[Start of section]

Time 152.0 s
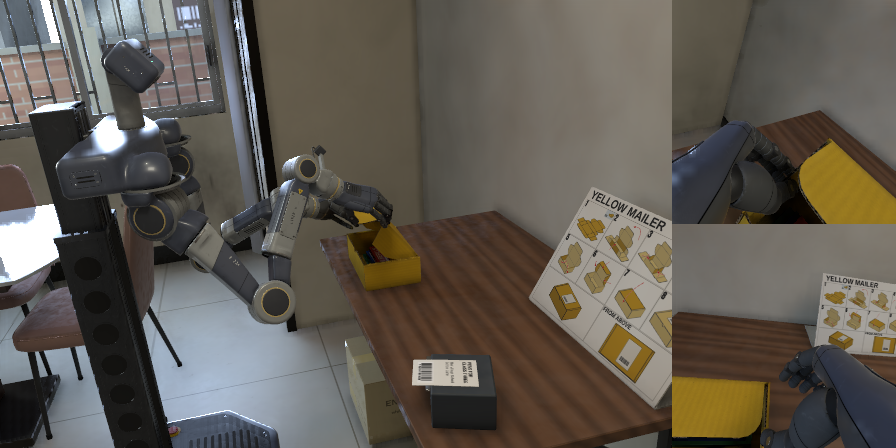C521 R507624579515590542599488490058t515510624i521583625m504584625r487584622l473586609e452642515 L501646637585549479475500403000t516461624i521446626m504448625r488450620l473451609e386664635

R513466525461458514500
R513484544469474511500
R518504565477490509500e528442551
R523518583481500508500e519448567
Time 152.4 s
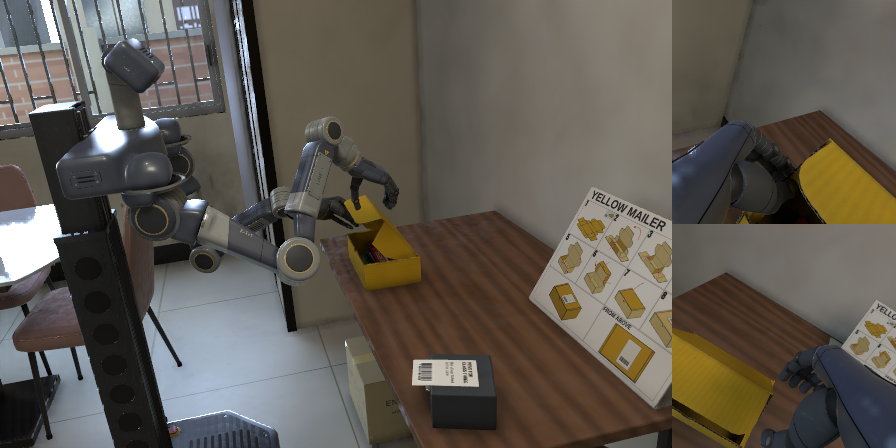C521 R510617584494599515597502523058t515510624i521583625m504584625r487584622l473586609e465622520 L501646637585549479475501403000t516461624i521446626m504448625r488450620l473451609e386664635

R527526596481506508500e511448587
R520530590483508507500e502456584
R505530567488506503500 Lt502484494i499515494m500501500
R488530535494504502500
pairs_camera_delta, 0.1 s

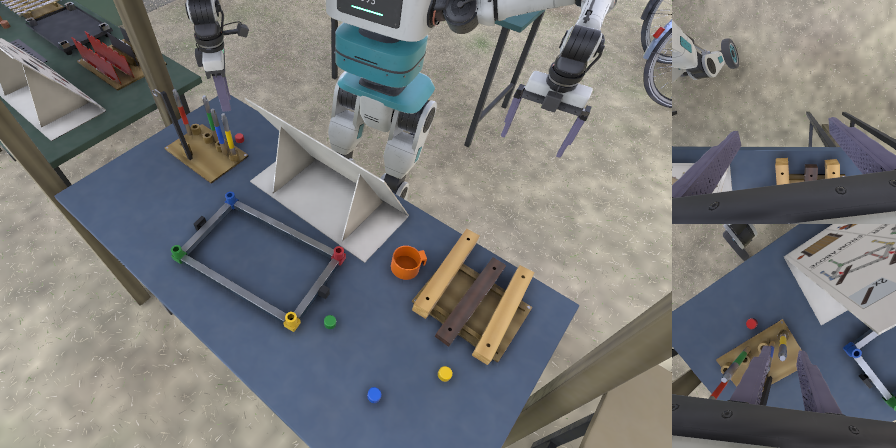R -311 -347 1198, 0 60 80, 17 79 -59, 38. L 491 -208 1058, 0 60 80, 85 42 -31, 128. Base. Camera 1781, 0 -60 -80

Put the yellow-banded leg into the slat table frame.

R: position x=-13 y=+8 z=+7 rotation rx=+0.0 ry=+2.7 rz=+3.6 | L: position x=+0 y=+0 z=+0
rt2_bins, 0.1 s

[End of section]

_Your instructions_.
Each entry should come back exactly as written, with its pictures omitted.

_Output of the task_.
Time 152.0 s
C521 R507624579515590542599488490058t515510624i521583625m504584625r487584622l473586609e452642515 L501646637585549479475500403000t516461624i521446626m504448625r488450620l473451609e386664635

R513466525461458514500
R513484544469474511500
R518504565477490509500e528442551
R523518583481500508500e519448567
Time 152.4 s
C521 R510617584494599515597502523058t515510624i521583625m504584625r487584622l473586609e465622520 L501646637585549479475501403000t516461624i521446626m504448625r488450620l473451609e386664635

R527526596481506508500e511448587
R520530590483508507500e502456584
R505530567488506503500 Lt502484494i499515494m500501500
R488530535494504502500
pairs_camera_delta, 0.1 s

R -311 -347 1198, 0 60 80, 17 79 -59, 38. L 491 -208 1058, 0 60 80, 85 42 -31, 128. Base. Camera 1781, 0 -60 -80

Put the yellow-banded leg into the slat table frame.

R: position x=-13 y=+8 z=+7 rotation rx=+0.0 ry=+2.7 rz=+3.6 | L: position x=+0 y=+0 z=+0
rt2_bins, 0.1 s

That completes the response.